‘Kadyos’ in dark duck broth, classic ‘pancit palabok’ | Lifestyle.INQ

OCTOBER 27, 2022

OYSTERS from Sagay, personally carried by Governor Marañon for the event
OYSTERS from Sagay, personally carried by Governor Marañon for the event
OYSTERS from Sagay, personally carried by Governor Marañon for the event

 

No one cooks, eats and organizes events like Christina Gaston, president of the Association of Negros Producers, one of the prime movers behind the 30th Negros Trade Fair held recently in Glorietta, Makati.

 

On the preview night before the event formally opened to the public, a handful of prominent Negrense chefs were invited to cook for the guests and replicate a bit of the buzz they had made during the Visayas day at Madrid Fusion earlier in the year.

 

When people abroad ask me what province I’m from, I always feel a little bad because I was born and raised in Manila. It seems doubly unfair when people are as proud to come from their province as the Negrenses are.

 

With their wealth from the sugar plantations, their strategic location for shipping, and lavish and abundant cuisine, the 19th-century Negrenses didn’t have much need for Manila; and even these days, I’m surprised that they do.

 

For those unable to fly down and immerse themselves in history and marinate their food in chicken fat—something I used to try and do every year—the loose aggregation of chefs who strut their stuff at events such as the Negros Trade Fair serves as a good sampler of what you’ll find if you make your way to the province.

 

Rather like Basque or Provençal food, Negros food doesn’t really travel well. You can have a pretty good Provençal meal in Paris, or Taguig, but it will never taste the way it did in Aix or Avignon. It can come very close in terms of flavor, but continue to remain unconvincing in terms of spirit. (In contrast, an example of a cuisine that travels well is Cantonese, which even improves in places such as Vancouver, where it benefits from Pacific Northwest seafood.)

 

The best sort of Negros food to eat outside of its boundaries, especially in the crazy urban frenzy of Manila, is an urbane, evolved version. This does not mean bastardized—it means that it’s authentic, but it knows that it’s away from home and behaves accordingly.

 

During the 1990s, Margarita Forés became known for her authentic Italian food that wasn’t snooty and that Filipinos could relate to; of late she has evolved as one of the most prolific transcribers of her native Negros’ culinary repertoire into contemporary, urbane ideas.

 

‘Lechon’ with rum

 

For the trade fair she brought in lechon stuffed with mango leaves and a bottle of Don Papa rum; the taste of distilled spirit had infused the pork’s flesh with its sugary, heady aroma. I also managed to snag a bowl of kadyos cooked in a dark duck broth.

 

JP Anglo of Sarsa (and, more recently, Kafe Batwan in Rockwell) did only one dish, but was getting slammed at his booth because he was making them to order, there were a lot of different ingredients involved, and there was a long queue for this invention that best represents the kind of innovation he is doing at Kafe Batwan.

 

Very often, variations on classics make you wish that they had stuck with the original; Anglo’s pancit palabok leads you to understand that the idea behind the dish is a template that can withstand infinite permutations.

 

Antonio’s is always a bit of a surprise at these affairs because one tends to forget that he’s also from Negros. I understand that he has opened a new wing for Filipino food at his Tagaytay hive of restaurants.

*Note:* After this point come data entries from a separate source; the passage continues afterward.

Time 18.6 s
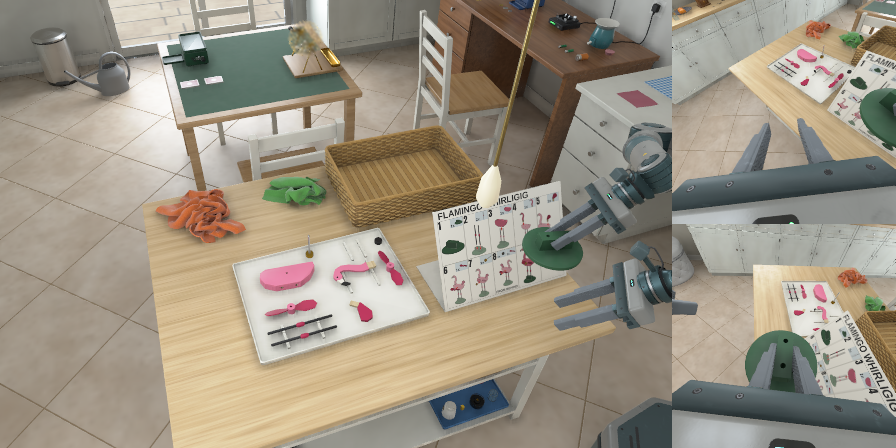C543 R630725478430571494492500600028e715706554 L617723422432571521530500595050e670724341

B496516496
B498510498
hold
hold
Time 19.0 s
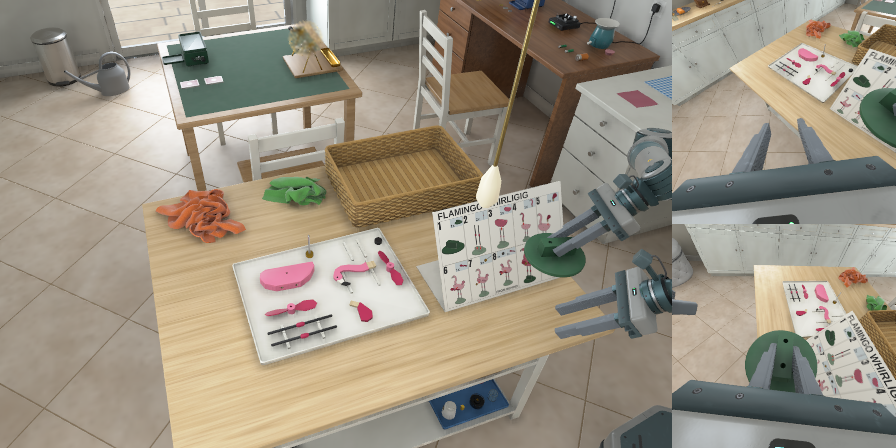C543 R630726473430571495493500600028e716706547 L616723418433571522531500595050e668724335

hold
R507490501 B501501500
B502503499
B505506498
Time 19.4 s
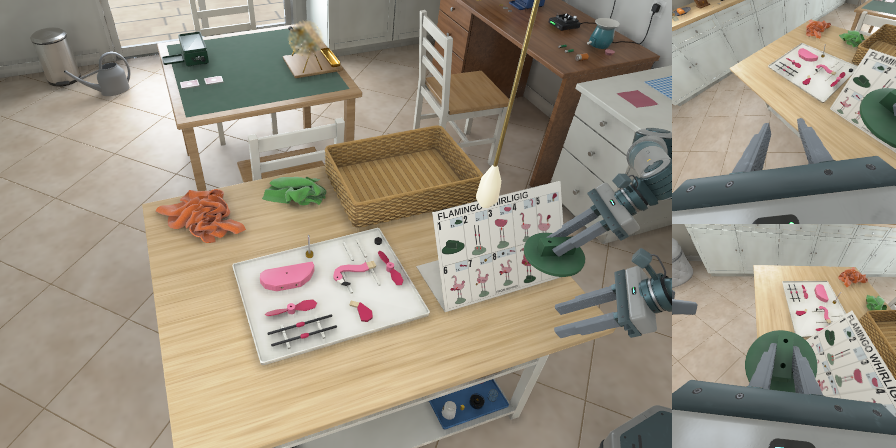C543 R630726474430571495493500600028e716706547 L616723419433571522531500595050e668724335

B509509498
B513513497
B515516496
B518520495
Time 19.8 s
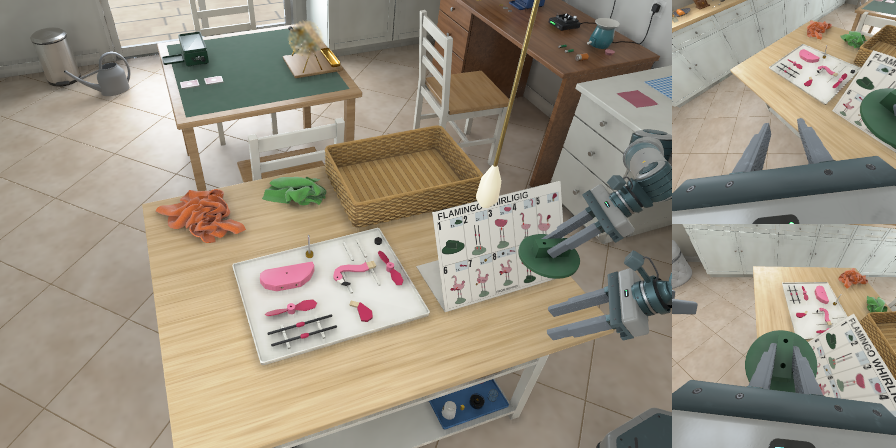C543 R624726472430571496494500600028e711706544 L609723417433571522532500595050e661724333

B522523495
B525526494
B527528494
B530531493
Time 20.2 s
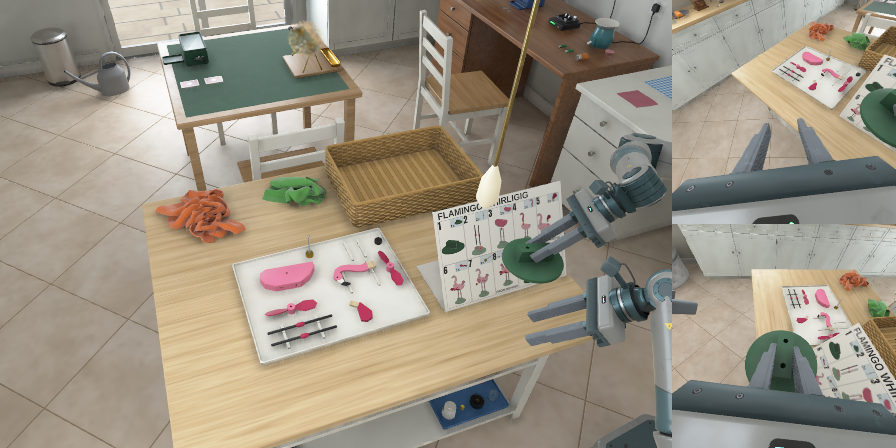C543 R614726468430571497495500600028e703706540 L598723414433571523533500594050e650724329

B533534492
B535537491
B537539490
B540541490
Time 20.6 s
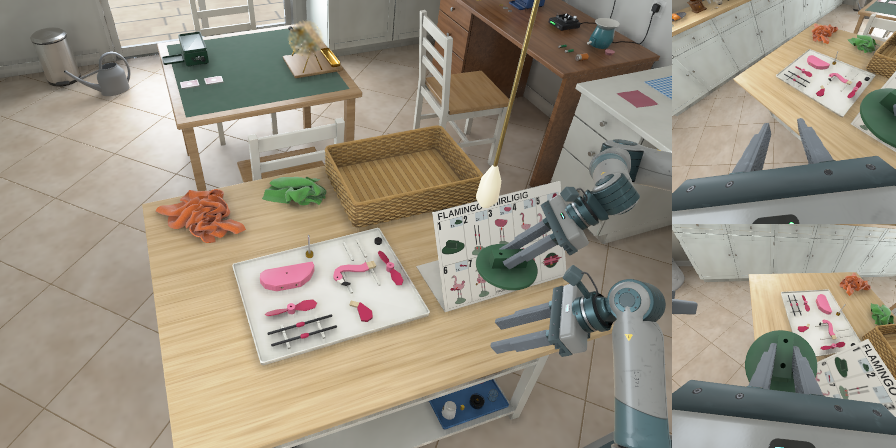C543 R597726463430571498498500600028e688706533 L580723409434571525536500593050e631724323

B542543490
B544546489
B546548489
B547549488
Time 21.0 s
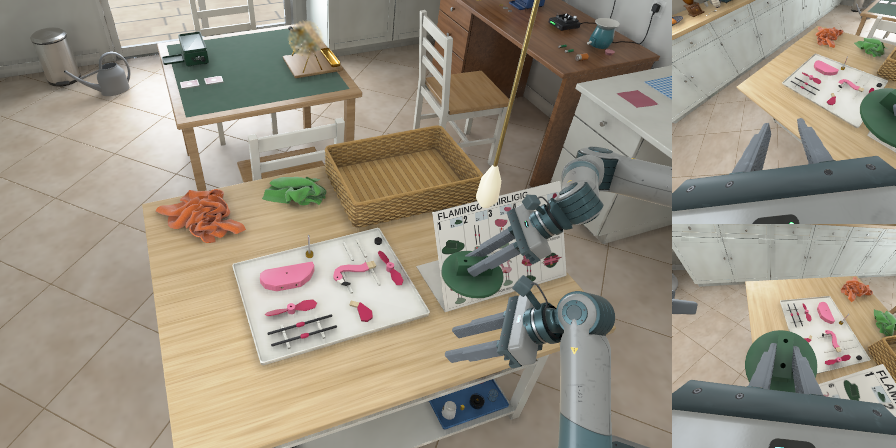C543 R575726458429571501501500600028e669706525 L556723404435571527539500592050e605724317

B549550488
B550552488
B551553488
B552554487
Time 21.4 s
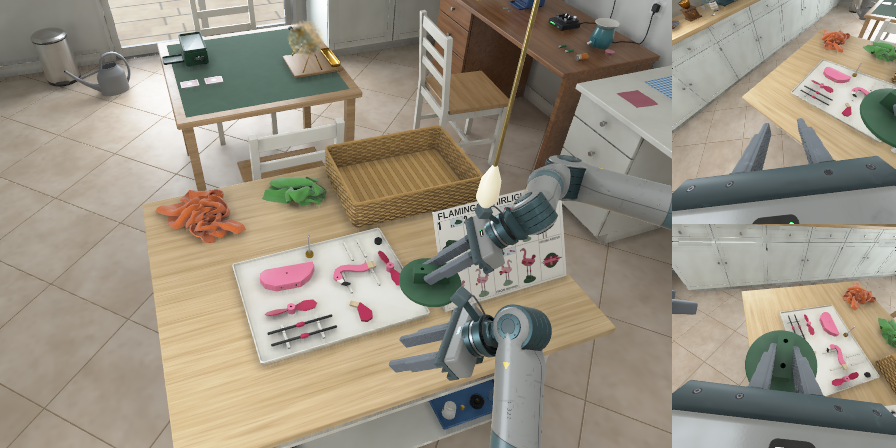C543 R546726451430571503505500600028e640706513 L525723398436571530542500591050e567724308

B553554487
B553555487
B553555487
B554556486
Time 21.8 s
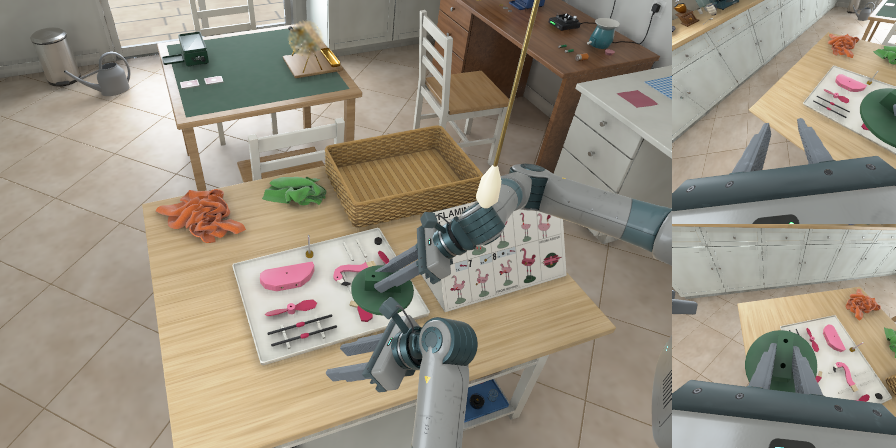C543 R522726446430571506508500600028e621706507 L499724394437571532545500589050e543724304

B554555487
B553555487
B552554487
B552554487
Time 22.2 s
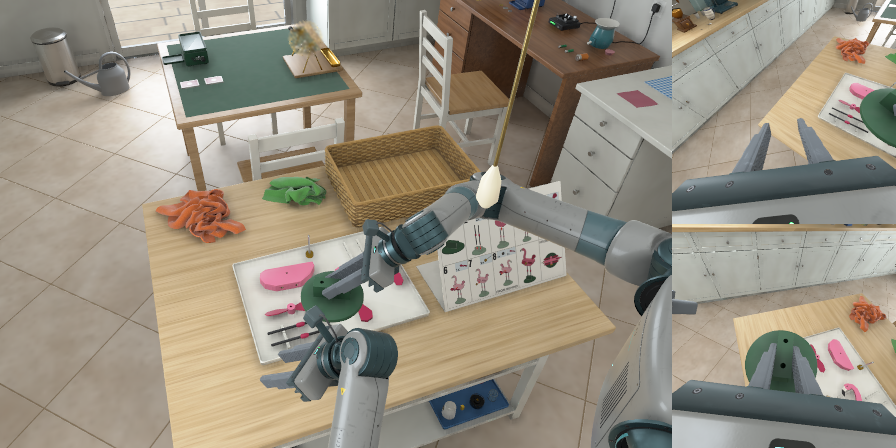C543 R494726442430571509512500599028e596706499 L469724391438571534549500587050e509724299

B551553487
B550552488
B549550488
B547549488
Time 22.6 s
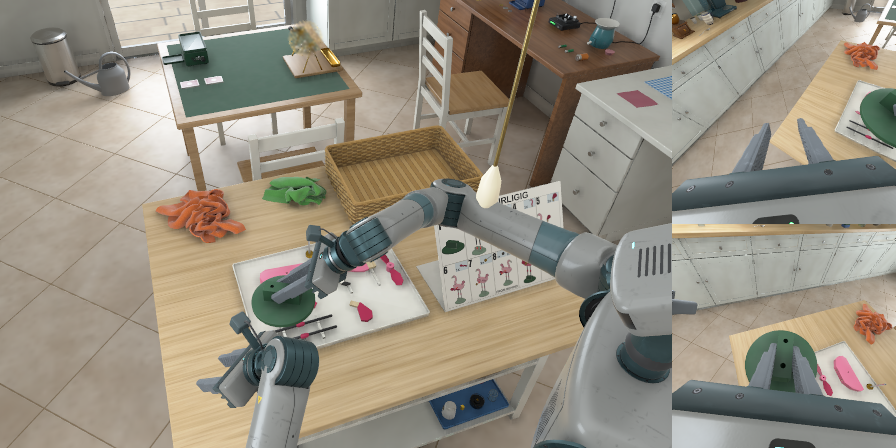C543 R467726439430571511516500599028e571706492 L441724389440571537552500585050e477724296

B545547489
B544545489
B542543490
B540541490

Cyrille Soenen was also unexpected, but his wife is Negrense and he has been busy turning the dessert that everyone loves him for, the buttery kouign-amann, into a lucrative business empire. Who would have known that they go so well with everything, particularly Filipino food?

 

Young roast lamb

 

FERNANDO Aracama
FERNANDO Aracama

But the star of the evening was Fernando Aracama, who, like JP Anglo, had prepared only one dish. He described the base as a childhood favorite of ground corn, like a porridge; the menu card had it down as grits; it tasted like polenta.

 

On it was tender, young roast lamb; but flavorful enough so that it would never have been mistaken for pork. And on top was a salsa verde, pickled red onions and a rich sauce. And everyone agreed it was the best dish of the evening.

 

It also best represented the rootedness in regional ingredients and techniques and inventiveness that keeps this trade fair from being a drudge of old reruns.

 

I was pleased to see solar energy being exhibited beside traditional arts and crafts, and interesting new bottled and packaged food items that went beyond the usual piayaya and sea urchin.

 

For Manileños, especially those who never had a home province, it’s a taste of the land and the sea, and a richness that, far away in a city that has become insufferable, reminds us of what we love most about the Philippines.